One day I will stop updating everyone on Jacob's sleeping habits...but today is not that day!
I am now the proud parent of a good sleeper. Jacob seems to have taken to sleeping on his own miraculously well and one of the unexpected benefits of his sleeping longer at night is, paradoxically, he sleeps more and more regularly during the day. He is now a good nap taker AND a good night sleeper, and color me continually amazed. As we speak, he is drifting off to sleep for the third time today in his swing, a smile (a real smile, not a gas-induced muscle reflex) on his face. In the past, when he went to sleep during the day, if and when he ever did, he frequently had a frown on his face, even in repose. Turns out he was angry because he was tired!

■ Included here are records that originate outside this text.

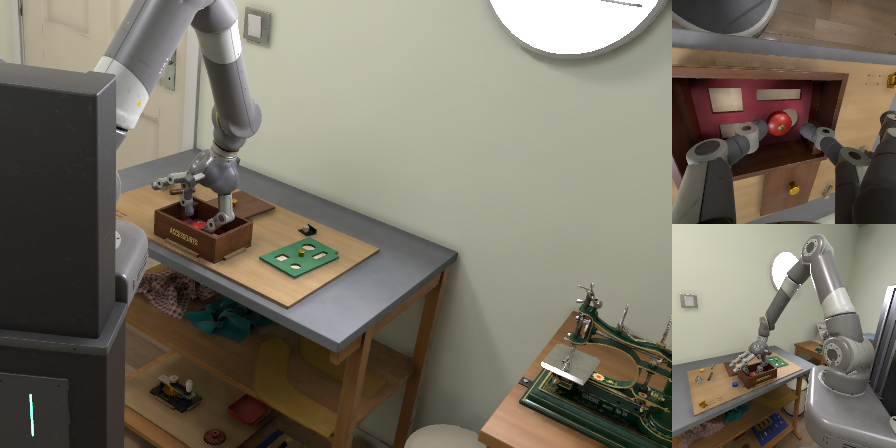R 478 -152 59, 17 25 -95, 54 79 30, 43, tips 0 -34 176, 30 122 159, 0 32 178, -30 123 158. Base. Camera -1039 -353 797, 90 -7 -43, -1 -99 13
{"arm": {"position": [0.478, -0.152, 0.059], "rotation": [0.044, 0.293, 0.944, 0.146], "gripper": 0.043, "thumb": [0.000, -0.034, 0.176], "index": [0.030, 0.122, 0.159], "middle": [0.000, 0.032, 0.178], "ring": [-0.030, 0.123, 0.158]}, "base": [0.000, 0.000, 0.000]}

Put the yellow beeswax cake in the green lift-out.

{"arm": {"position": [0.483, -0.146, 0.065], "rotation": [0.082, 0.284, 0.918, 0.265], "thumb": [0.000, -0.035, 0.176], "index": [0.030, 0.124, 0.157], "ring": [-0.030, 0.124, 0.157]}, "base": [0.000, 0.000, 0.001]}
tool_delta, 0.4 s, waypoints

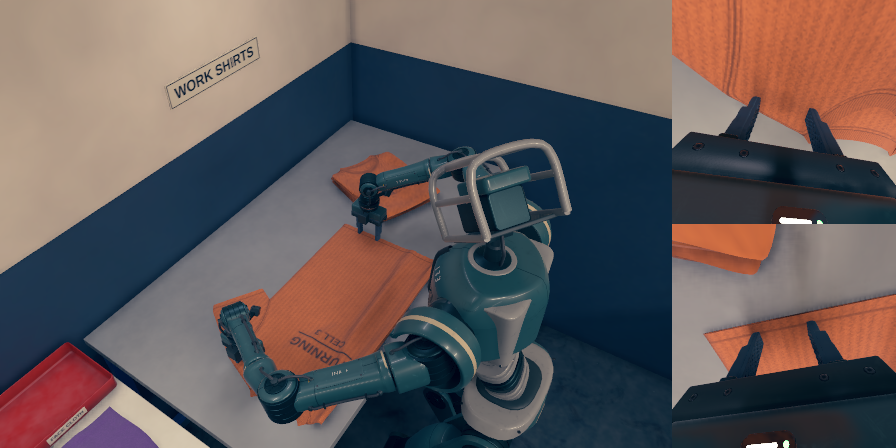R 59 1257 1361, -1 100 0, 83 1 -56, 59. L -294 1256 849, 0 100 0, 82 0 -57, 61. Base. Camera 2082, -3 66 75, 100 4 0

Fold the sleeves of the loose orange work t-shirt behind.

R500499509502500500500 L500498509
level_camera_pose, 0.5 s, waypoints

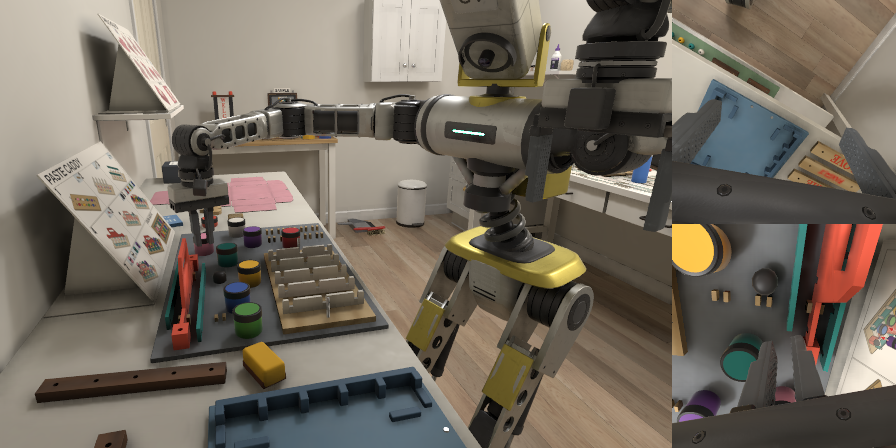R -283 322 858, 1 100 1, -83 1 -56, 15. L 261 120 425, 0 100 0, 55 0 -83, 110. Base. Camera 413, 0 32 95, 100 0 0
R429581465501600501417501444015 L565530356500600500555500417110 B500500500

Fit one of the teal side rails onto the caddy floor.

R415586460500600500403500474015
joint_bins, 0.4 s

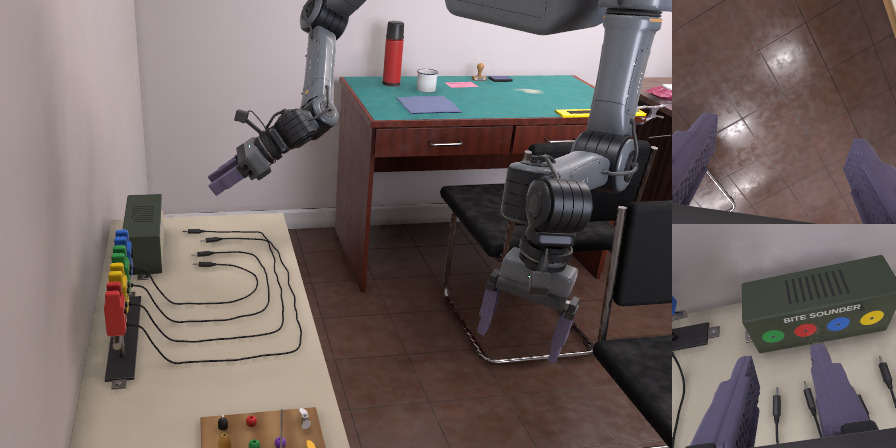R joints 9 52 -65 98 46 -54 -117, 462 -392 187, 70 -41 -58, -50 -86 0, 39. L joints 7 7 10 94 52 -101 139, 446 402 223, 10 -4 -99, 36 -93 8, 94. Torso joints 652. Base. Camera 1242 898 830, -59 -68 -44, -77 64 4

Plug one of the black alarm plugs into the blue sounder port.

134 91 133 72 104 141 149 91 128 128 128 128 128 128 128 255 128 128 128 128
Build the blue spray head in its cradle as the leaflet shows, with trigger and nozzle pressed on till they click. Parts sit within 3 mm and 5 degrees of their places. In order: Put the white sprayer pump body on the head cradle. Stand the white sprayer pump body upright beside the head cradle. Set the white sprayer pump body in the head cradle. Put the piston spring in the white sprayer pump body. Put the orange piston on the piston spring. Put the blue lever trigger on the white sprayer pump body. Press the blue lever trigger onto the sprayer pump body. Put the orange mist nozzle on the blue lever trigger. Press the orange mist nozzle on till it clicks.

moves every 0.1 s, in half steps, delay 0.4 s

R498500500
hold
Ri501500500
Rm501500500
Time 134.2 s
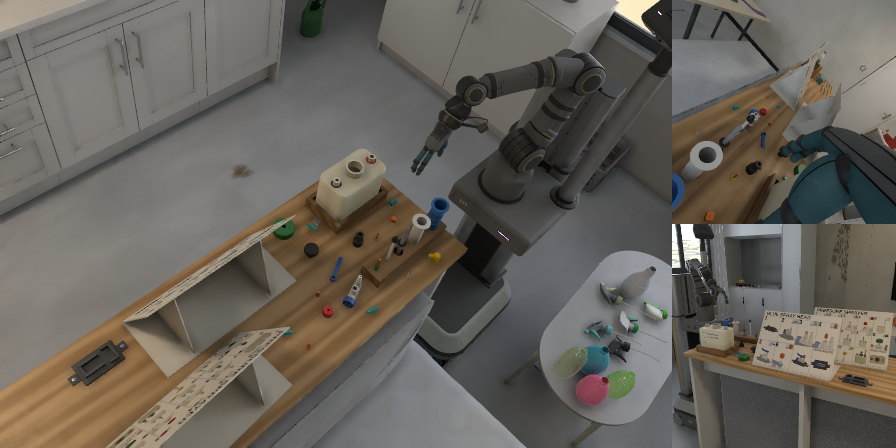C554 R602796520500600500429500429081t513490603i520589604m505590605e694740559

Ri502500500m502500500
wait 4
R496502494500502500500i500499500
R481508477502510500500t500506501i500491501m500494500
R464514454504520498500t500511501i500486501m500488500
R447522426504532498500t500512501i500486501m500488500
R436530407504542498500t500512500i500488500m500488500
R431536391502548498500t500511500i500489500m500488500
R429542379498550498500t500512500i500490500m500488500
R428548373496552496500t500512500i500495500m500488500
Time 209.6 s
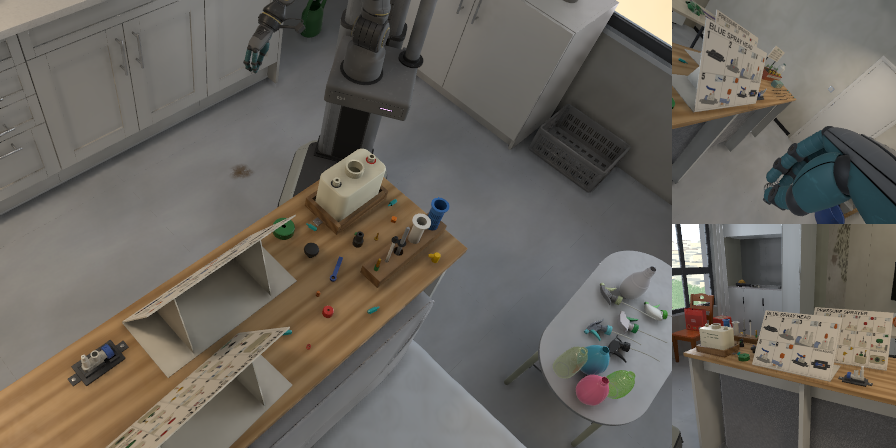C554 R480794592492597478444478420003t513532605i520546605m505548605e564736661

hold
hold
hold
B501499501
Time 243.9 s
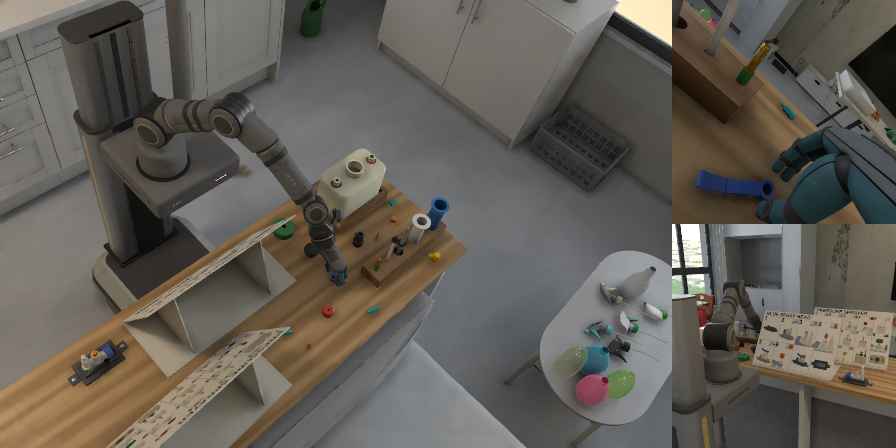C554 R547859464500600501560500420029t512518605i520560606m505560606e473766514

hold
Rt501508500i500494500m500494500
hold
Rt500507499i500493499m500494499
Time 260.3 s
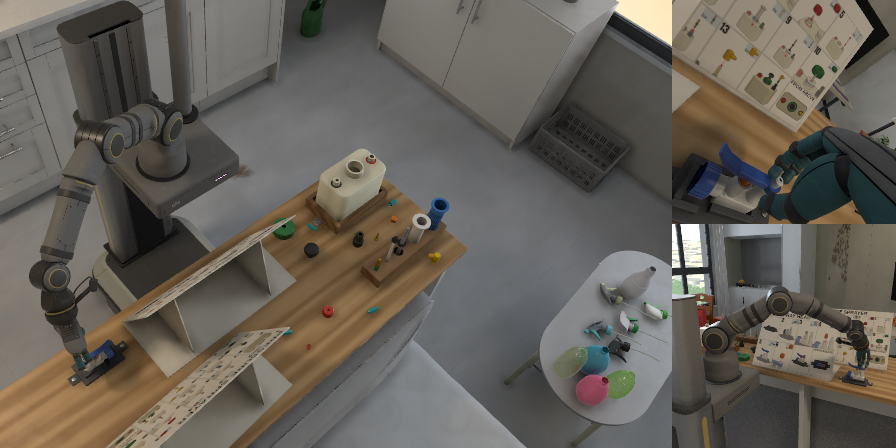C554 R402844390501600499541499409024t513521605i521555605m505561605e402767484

And I have been reborn. I feel more rested than I have in months, since before Jacob's birth even, since my pregnancy sleep wasn't all that restful in the last trimester. I'm more calm, able to think more rationally, not nearly as desperate about the immediate future, able to plan things once again...in short, I feel key parts of my personality coming back from where they were languishing in an exhaustion-induced haze somewhere deep in my psyche. Welcome back!
I was going to say just then that I felt the old me coming back, but that sentiment, besides being horribly cliche, really isn't accurate. A woman at church on Sunday told me it had been interesting to watch me change, and, at first, I was offended: I'm the same person I've always been, thank you very much, though perhaps a bit more in tune with the needs of mothers and children and using lots of new vocabulary. But later, as I was thinking about her comment, I decided that perhaps she was right. Parts of me have changed, are changing, and the person I'm becoming is someone's mother.